Elle se cantonna au fond de sa maison, et de son Tissufra,accrochée au même coin du mur, sortit Tisitt et Tikfest et prépara un peu de Tazudëa. Si content que puisse être un être se mirant dans sa glace, Tamghart poussa un soupir et se mettait à fredonner:
- A fad nnem a tazzla d ilihan,
A fad nnem tarbatt lligh gigh,
A wa km i ed iruran a tizi nw,
A w ayd ittyen ighsan ixatarr s widda imezzëin.
Il ne se souciait de rien, ne se doutait de rien. Dehors personne ne remarqua rien. Le veau fut tué par la tempète.
Taghart qui s'était faite un peu belle fût allerté par sa chatte qui cherchait refuge près de l'âtre. Son maquillage n'eût point l'occasion de se faire ni remarquer ni apprécier par personne car les larmes avaient emporté et tazëult et izriran. Pire son visage était simplement plus sale que de coutume.
Depuis cet, historique, incident, la mémoire collective garda le nom de ce jour comme étant "ass n tasuttë n Tamghart". Nniyr après avoir accompli sa mission se hâta de rejoindre Tagerst pour lui annoncer la nouvelle et oublia de rendre à Kubrayr son jour. Ayant gardé ce jour toute l'année, il refusa, par la suite, de le rendre à son vrai propriétaire. Pretextant qu'étant donnée le tempérament des humains il se pourrait que, pour les mêmes fins, il aurait besoin de ce jour supplémentaire pour de
pareilles remises à l'ordre. D'ailleurs la règle dit que toute trouvaille gardé une année durant sans que son propiétaire se manifeste est vôtre.

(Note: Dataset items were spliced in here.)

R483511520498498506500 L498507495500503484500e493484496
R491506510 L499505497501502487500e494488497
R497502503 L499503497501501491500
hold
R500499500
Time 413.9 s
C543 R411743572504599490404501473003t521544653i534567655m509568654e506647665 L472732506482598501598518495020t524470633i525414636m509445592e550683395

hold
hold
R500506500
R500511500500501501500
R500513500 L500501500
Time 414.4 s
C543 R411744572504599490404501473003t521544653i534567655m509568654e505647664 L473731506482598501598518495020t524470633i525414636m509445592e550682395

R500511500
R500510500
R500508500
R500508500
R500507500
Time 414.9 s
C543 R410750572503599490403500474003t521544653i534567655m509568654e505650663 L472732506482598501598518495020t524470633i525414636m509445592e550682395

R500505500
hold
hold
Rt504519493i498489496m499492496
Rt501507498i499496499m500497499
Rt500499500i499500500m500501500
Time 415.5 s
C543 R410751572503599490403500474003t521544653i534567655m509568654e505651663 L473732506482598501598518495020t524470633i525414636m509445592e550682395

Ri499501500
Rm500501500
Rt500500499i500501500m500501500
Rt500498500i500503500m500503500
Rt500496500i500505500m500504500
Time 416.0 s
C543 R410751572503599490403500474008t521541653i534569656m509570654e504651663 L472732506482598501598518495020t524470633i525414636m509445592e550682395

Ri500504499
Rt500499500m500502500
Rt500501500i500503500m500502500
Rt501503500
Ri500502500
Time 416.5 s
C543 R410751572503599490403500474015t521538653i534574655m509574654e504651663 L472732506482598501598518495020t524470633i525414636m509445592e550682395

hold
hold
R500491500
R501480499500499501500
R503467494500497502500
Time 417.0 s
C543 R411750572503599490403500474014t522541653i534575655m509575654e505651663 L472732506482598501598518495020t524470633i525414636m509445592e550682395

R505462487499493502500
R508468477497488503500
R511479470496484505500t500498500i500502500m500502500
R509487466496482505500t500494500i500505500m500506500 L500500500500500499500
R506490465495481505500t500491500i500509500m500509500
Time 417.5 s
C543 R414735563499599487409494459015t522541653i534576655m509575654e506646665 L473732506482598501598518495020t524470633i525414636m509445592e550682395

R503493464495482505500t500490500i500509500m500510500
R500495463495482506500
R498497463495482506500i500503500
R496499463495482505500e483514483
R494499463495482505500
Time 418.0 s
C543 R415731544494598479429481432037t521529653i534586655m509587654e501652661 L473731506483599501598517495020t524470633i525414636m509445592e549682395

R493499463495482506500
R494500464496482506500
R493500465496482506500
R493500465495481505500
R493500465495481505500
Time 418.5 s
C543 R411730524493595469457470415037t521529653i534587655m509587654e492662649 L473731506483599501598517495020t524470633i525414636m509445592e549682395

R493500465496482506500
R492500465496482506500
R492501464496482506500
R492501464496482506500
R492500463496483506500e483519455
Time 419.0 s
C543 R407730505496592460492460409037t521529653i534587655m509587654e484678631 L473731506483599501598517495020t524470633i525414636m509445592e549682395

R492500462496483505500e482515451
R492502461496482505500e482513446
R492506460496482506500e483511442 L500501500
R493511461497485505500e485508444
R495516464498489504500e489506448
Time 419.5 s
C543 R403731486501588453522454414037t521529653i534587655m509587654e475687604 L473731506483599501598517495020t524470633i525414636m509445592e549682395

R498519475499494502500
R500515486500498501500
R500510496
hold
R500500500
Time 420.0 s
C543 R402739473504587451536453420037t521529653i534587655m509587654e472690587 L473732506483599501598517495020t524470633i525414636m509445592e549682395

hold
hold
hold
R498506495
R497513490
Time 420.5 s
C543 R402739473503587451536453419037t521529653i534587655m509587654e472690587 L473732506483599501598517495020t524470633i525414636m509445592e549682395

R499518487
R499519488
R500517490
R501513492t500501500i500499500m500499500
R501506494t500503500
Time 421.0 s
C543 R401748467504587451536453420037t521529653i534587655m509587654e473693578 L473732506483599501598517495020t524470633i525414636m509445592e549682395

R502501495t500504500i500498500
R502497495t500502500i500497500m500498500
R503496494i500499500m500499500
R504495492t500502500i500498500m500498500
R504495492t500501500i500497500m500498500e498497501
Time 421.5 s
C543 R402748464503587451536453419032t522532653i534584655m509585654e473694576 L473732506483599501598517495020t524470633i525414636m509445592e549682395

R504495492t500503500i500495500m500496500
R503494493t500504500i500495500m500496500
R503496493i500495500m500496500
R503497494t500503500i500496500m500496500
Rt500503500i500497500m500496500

Agris en tant qu'aval de ce prêt, fut alerté par Kubray, mais ne pût jamais s'acquiter de sa mission parce que en rendant chez Nniyr son coeur durcissait, en se rendant chez Kubrayn son coeur s'attendrissait.
Tamghart se rendît à l'évidence que les calculs mêmes attestés exacts, ne peuvent jamais renseigner sur ce qui pourrait se tramer derrière le dos de tout un chacun. En plus les vieux souvenirs peuvent déconnecter n'importe lequel des mortels du site de la réalité.Elle jura de ne jamais soupirer, car un soupir vient toujours d'un souvenir et se souvenir c'est déjà s'être retourné pour regarder derrière soi.Notre jeunesse c'est ce qui nous reste à vivre.